Not entirely. Prefect is a strong replacement for greenfield Python-heavy pipeline projects, but Airflow's provider ecosystem (1,500+ integrations) and enterprise track record mean most large companies running Airflow won't migrate wholesale. Many teams run both: Airflow for legacy and infrastructure orchestration, Prefect for new application-level pipelines.
Can I use dbt with Airflow?
Yes. The recommended approach in 2026 is the Cosmos provider, which parses your dbt project's manifest.json and renders each dbt model as an Airflow task with full lineage in the Airflow UI. Plain BashOperator calls to dbt run still work but lose the model-level visibility that Cosmos provides.
Which Python orchestrator is easiest to learn?
Prefect 3 has the gentlest learning curve. If you can write a Python function, you can write a Prefect flow. Dagster requires understanding the asset model upfront, which is a conceptual shift but pays off for analytics work. Airflow has the steepest curve because of its operator, sensor, executor, and DAG-parsing concepts.

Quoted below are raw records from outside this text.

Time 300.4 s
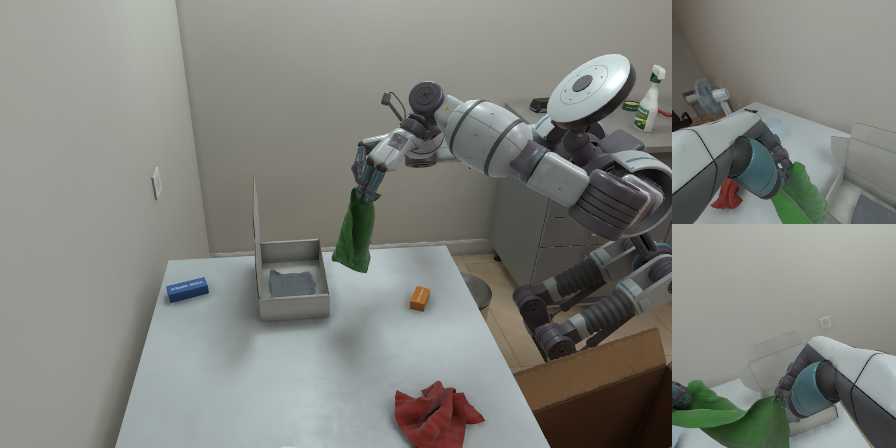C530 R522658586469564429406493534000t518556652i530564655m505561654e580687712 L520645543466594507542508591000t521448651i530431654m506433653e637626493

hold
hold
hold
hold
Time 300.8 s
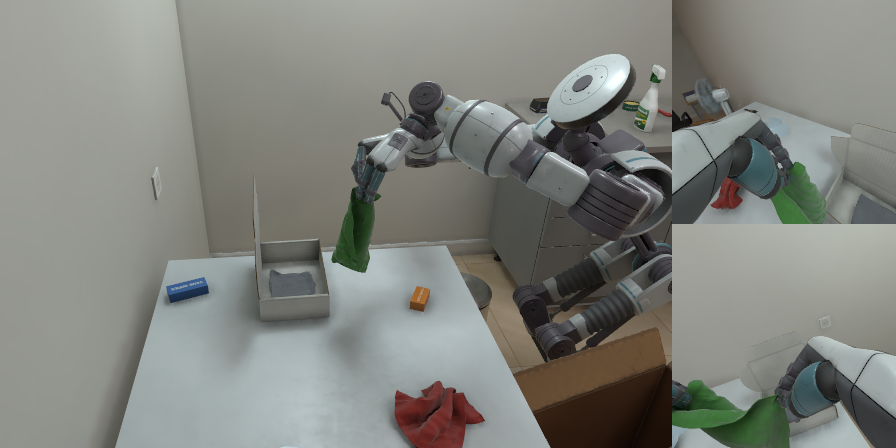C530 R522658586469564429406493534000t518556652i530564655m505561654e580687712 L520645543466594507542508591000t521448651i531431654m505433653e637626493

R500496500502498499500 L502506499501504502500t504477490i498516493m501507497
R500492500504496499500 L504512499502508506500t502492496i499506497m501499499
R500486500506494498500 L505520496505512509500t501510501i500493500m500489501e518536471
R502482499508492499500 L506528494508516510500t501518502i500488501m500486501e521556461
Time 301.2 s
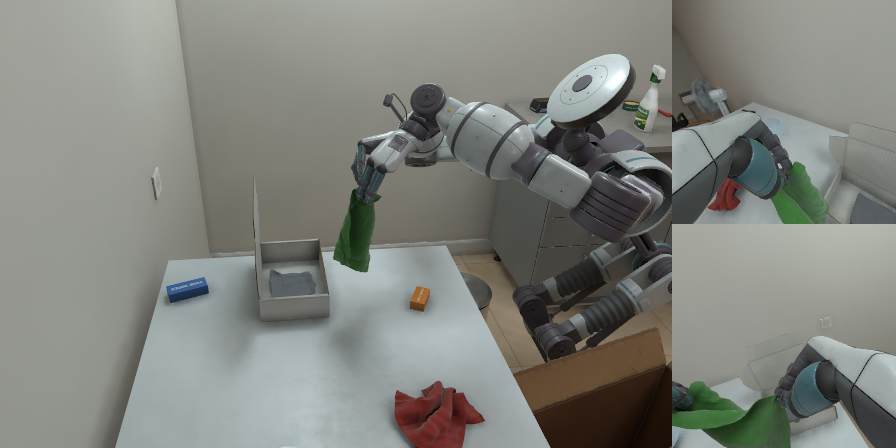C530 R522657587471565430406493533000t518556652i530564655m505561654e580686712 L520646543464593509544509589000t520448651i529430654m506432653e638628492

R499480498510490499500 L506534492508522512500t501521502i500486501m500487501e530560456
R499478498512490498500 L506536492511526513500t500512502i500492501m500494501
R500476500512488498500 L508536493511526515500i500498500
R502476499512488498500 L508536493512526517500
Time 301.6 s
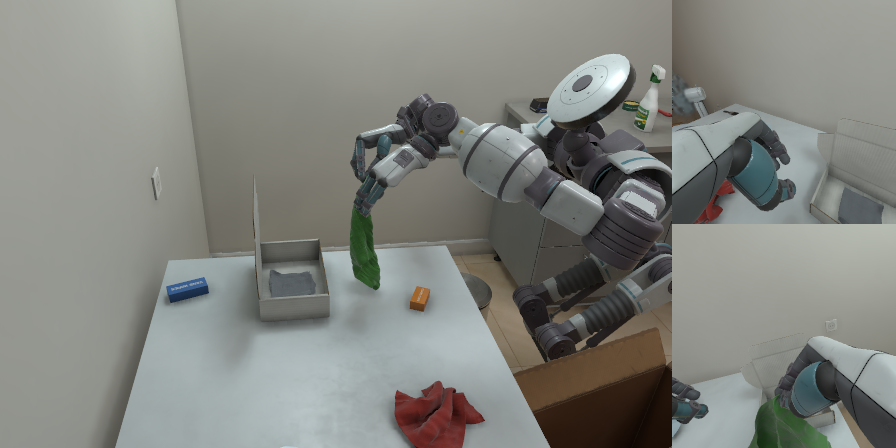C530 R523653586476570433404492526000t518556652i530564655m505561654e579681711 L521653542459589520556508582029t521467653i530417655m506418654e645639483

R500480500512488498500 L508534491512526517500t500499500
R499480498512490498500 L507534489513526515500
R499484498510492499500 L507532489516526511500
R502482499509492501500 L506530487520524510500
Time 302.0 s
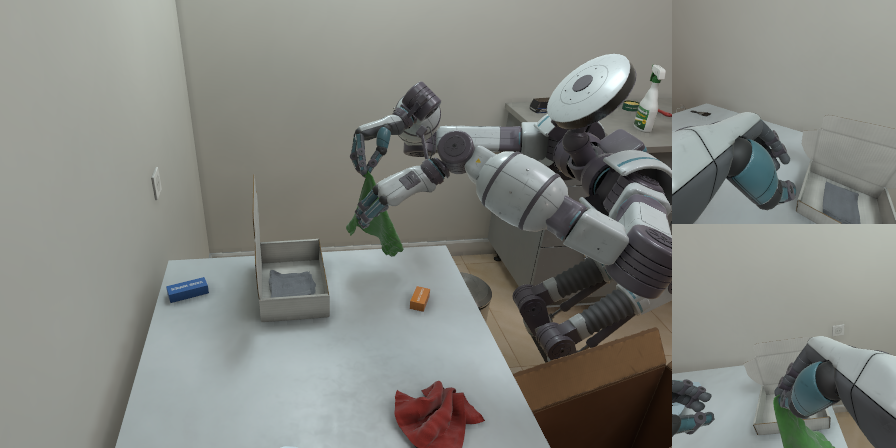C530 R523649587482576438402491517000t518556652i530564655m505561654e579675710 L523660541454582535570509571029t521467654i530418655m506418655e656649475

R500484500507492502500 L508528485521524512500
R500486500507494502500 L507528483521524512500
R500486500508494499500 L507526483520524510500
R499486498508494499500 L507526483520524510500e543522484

Do I need Kubernetes to run these orchestrators?
No, but you'll probably want it once you scale. All three can run on a single VM with Docker for small workloads. Airflow's KubernetesExecutor, Prefect's Kubernetes workers, and Dagster's k8s_job_executor each let you run each task in an isolated pod once you outgrow a single host. The managed offerings (Astronomer, Prefect Cloud, Dagster+) handle this for you.